As is evident from para 11 of the above A. Padmanabhan case, show cause notice for forfeiture of gratuity was issued on same date when dismissal order was passed.
Kerala High Court
Hdfc Bank Ltd vs The Regional Labour ...
IN THE HIGH COURT OF KERALA AT ERNAKULAM
PRESENT:
THE HONOURABLE MR.JUSTICE A.M.SHAFFIQUE
FRIDAY, THE 29TH DAY OF NOVEMBER 2013/8TH AGRAHAYANA, 1935
WP(C).No. 16283 of 2011 (I)
“14. In the present case the contention is that the services of the employee were terminated for an act which constitutes an offence involving moral turpitude. A Division Bench of this Court in K.C.Mathew v. Plantation W.P.(C) Nos. 16283 of 2-011-I & 16286 of 2011 - I Corporation of Kerala Ltd. (2000) III LLJ 637) held that the gratuity being a statutory right cannot be forfeited unless the services of the employee has been terminated for the reasons stated under S.4(6) of the Act. It is not in dispute that if no loss has been caused to the employer, there cannot be any forfeiture under S.4(6)(a). Even in respect of forfeiture under S.4(6)(b), there is a discretion with the employer to forfeit the gratuity either wholly or partially. It depends upon the facts and circumstances of each case. Therefore once the employee is terminated from service, a right accrues to the employer to either exercise the right of forfeiture either wholly or partially. It again depends upon whether the employee is involved in commission of an offence involving moral turpitude. Normally an employee is entitled for gratuity on the date of his retirement or superannuation as the case may be or at least within a reasonable period. In the case of persons terminated from service, a right to forfeit gratuity shall be passed within a reasonable time. Therefore issuance of a notice to withhold the gratuity is a requirement which cannot be dispensed with. In Gujarat State Fertilisers and Chemicals Ltd. v. Surendra T Amin (2005) 1 LLJ 400) the Gujarat High Court has held that the contention regarding forfeiture cannot be raised for the first time before the authority on account of the fact that exception is carved out in S.4 to protect the damage caused to the employer. Further this issue is covered by a judgment of the learned Single Judge of this Court in Dhanalaxmi Bank Ltd. case (supra). In the light of the aforesaid view taken by this Court, I am of the view that the respondent authorities were justified in directing payment of gratuity as the petitioner Bank did not exercise the option for forfeiture of the gratuity within a reasonable time.”
Thanks
Sushil
From India, New Delhi
Dear Sekhar ,
you must have genuine inqurry document and Charge sheet of the employees who has been terminated from your end. be ensure that have you follow all the legal step which is manadatory for employer.

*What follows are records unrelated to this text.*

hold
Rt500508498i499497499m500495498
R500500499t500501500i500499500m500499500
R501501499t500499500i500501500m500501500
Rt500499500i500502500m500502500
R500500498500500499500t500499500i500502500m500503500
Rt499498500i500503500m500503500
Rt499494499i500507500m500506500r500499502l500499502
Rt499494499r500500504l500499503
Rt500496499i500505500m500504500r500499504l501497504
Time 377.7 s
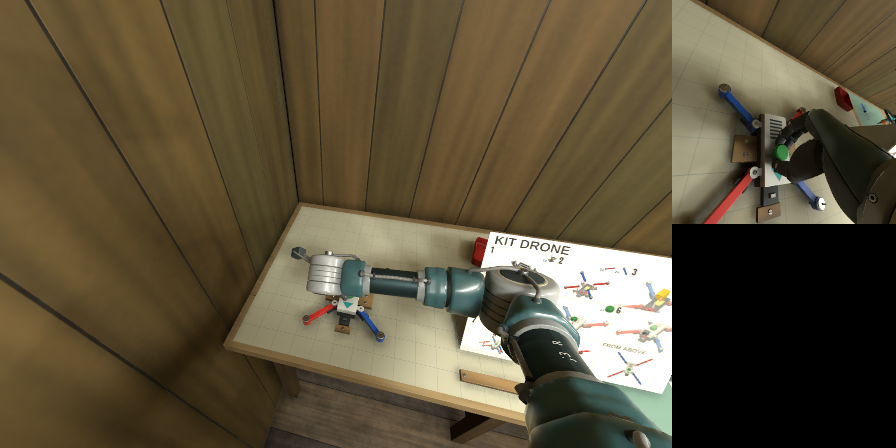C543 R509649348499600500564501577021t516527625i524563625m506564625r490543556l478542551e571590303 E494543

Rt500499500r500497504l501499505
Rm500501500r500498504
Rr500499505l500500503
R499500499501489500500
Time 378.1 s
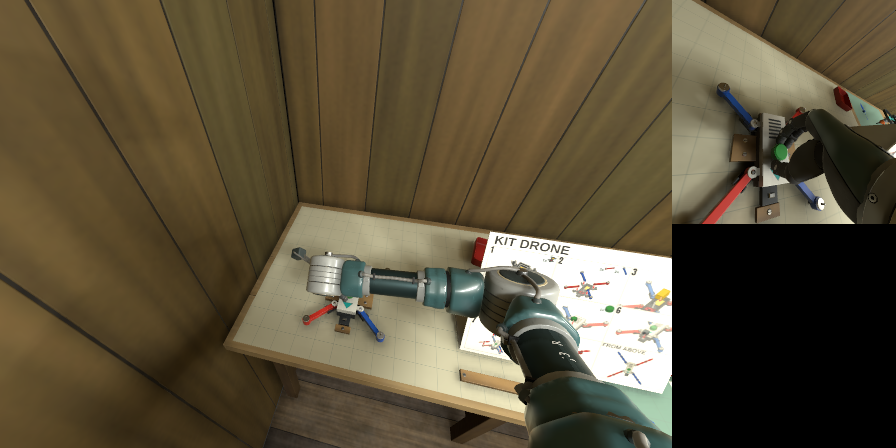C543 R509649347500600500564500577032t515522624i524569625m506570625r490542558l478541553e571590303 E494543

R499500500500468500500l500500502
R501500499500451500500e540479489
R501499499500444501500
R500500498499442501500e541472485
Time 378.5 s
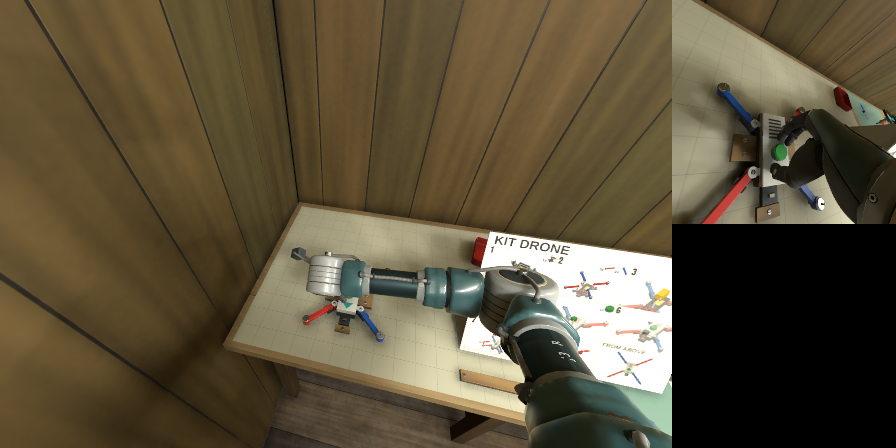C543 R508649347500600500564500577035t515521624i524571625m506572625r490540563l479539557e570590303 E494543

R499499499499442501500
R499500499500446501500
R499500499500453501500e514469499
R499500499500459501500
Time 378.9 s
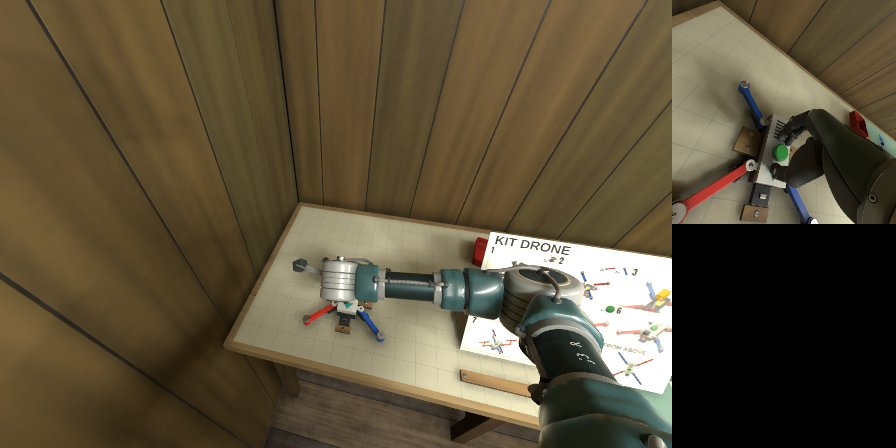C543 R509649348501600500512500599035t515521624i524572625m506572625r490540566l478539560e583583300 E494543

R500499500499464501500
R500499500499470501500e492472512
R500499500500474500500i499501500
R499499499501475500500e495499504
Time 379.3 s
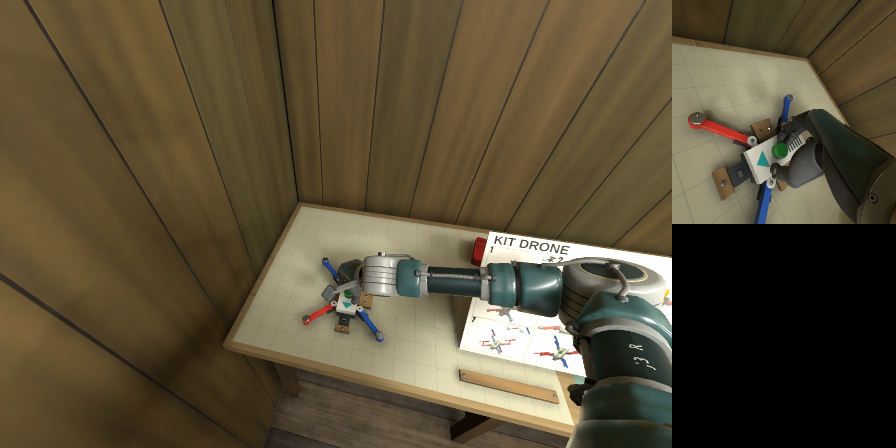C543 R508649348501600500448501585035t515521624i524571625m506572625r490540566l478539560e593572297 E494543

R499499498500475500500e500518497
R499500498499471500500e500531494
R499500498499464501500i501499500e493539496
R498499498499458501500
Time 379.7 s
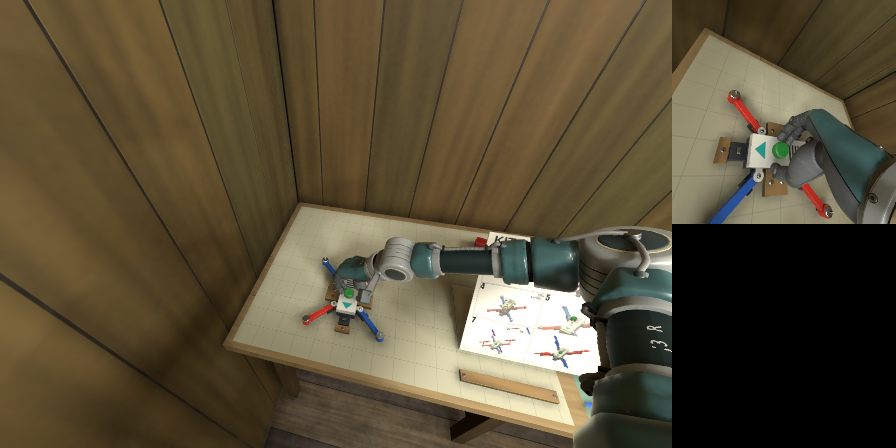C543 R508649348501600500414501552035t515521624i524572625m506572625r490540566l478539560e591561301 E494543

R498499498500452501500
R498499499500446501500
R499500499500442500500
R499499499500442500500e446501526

Employee can claim all the benefit which u have to pay if u dont have any genuine document to produce at compliant file to legal court.
From India, Mumbai
you must have genuine inqurry document and Charge sheet of the employees who has been terminated from your end. be ensure that have you follow all the legal step which is manadatory for employer.
Employee can claim all the benefit which u have to pay if u dont have any genuine document to produce at compliant file to legal court.